一提到商品分析,很多同学就会想到扑面而来的各种报表。和商品销售、库存、采购相关的报表尤其多。然而每一份报表似乎又都很简单,既体现不出数据分析的价值,也不知道业务拿了干啥。今天系统聊一下商品分析的内在逻辑。大家坐稳扶好,马上发车!

一、从最基础的进销存开始

商品运作,简单说就是:进货→卖货→再进货。只不过这里有两条隐藏要求:

  1. 在商品卖光以前,有新的货进来,不能断货
  2. 在商品过期以前,把它卖掉,不要烂仓库

因此在看商品数据的时候,需要把库存、日/周/月销售、商品采购周期、商品保质期四个指标一起看。举个简单的例子,假设我们有100件新到货的商品A,每周固定销售30件,采购周期1周,保质期2周,那么数据情况就如下图所示:

实际上,很多商品报表只有库存和销售额两个指标,这是因为商品主管对采购周期、保质期自己心里有数,并且这俩数据一般也不在交易表里,导致数据分析师取数的时候没有包含这俩数据。这种基础信息缺失情况,在商品分析里很常见,也是导致数据分析师不明白这些零散报表有啥用的重要原因。

二、商品&价格弹性关系

还是开头的例子,如果真发现进货进多了,除了痛骂商品主管XX以外,还得赶紧考虑清货。清货最常用的手段就是打折,打折情况下,销量就会比正常水平有提升,这个此消彼长的关系被称为:价格弹性。经济学/财务的教材,都会假设价格弹性是一条直线,但现实中很难实现动态价格变化(价码牌不能每分钟变),因此,经常表现为阶梯式变化(如下图):

除了降价,还有很多商品促销能让利顾客,提升销量。比如:买3件赠1件,买本品1件送赠品/小样,买满100元减30元。想要充分了解价格弹性,就得收集业务部门每次促销行动方式,用活动标签描述形式,统一折算活动优惠力度。这样通过对比,既能找出每一类活动提升效果,又能发现那些对价格很敏感的商品,一举两得。

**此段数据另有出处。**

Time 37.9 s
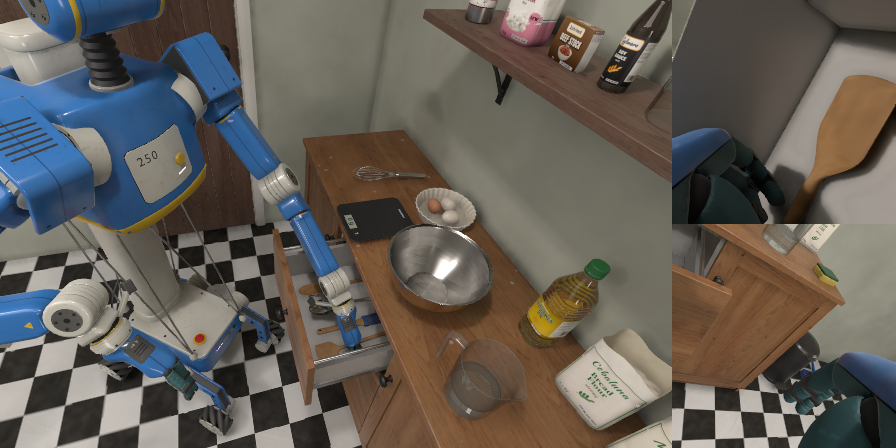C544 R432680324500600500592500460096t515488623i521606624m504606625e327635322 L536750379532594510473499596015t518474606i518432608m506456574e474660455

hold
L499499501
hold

很多公司没有统一整理活动资料,也没有建相应标签库,即使有活动复盘,也是每次活动单独做。这样就导致没法沉淀分析经验,也没法清晰商品和价格的关系。

三、商品周期性规律

还是开头的例子,我们假设每周常规销量是固定的,实际上即使没有促销活动,商品也会天然有波动。其中有2种波动是和商品本身属性密切相关的:

  1. 季节性波动:比如夏季降温、冬季保暖有一大堆相关商品
  2. 生命周期:比如时尚、科技型产品,上市时新鲜,过气了就凉了

(如下图)

这种周期性,使得销售数据不是平稳的,商品运作的节奏也有快慢区别。想要认识周期性,就得对一款商品做持续追踪,先从历史数据里总结经验:

  • 起点在何时开始,受哪些因素影响
  • 上升期大概有多少周,每周递增销量是XX
  • 稳定期(没有大幅度降价)大概有多少周
  • 拐点在XX周出现(本篇销量大跌,竞品大幅度打折)

虽然不同年份受气候、研发进度、上市计划影响,数据有波动,但大体上是有范围的。

通过历史数据分析,有了初步认识以后,就可以更细致管理:

  • 在旺季来临之前提前铺货
  • 上升期每次补货量更多
  • 稳定期密切监控竞品价格/本品销量
  • 如果商品前期表现不好,后期清货得更果断

当然,这些判断经常是商品主管们下的,到了数据分析师这里,又变成了一张孤零零的报表,很有可能是很简单每日销量。如果不认真理解商品特点,结合历史走势思考,是没法读出背后含义的。

四、商品组合策略

还是开头的例子,我们只看了一款商品,实际上即使同样品类,也会安排至少高中低3个价位的商品,以满足高中低端用户的需求,这样就形成了最简单的组合策略:价格策略。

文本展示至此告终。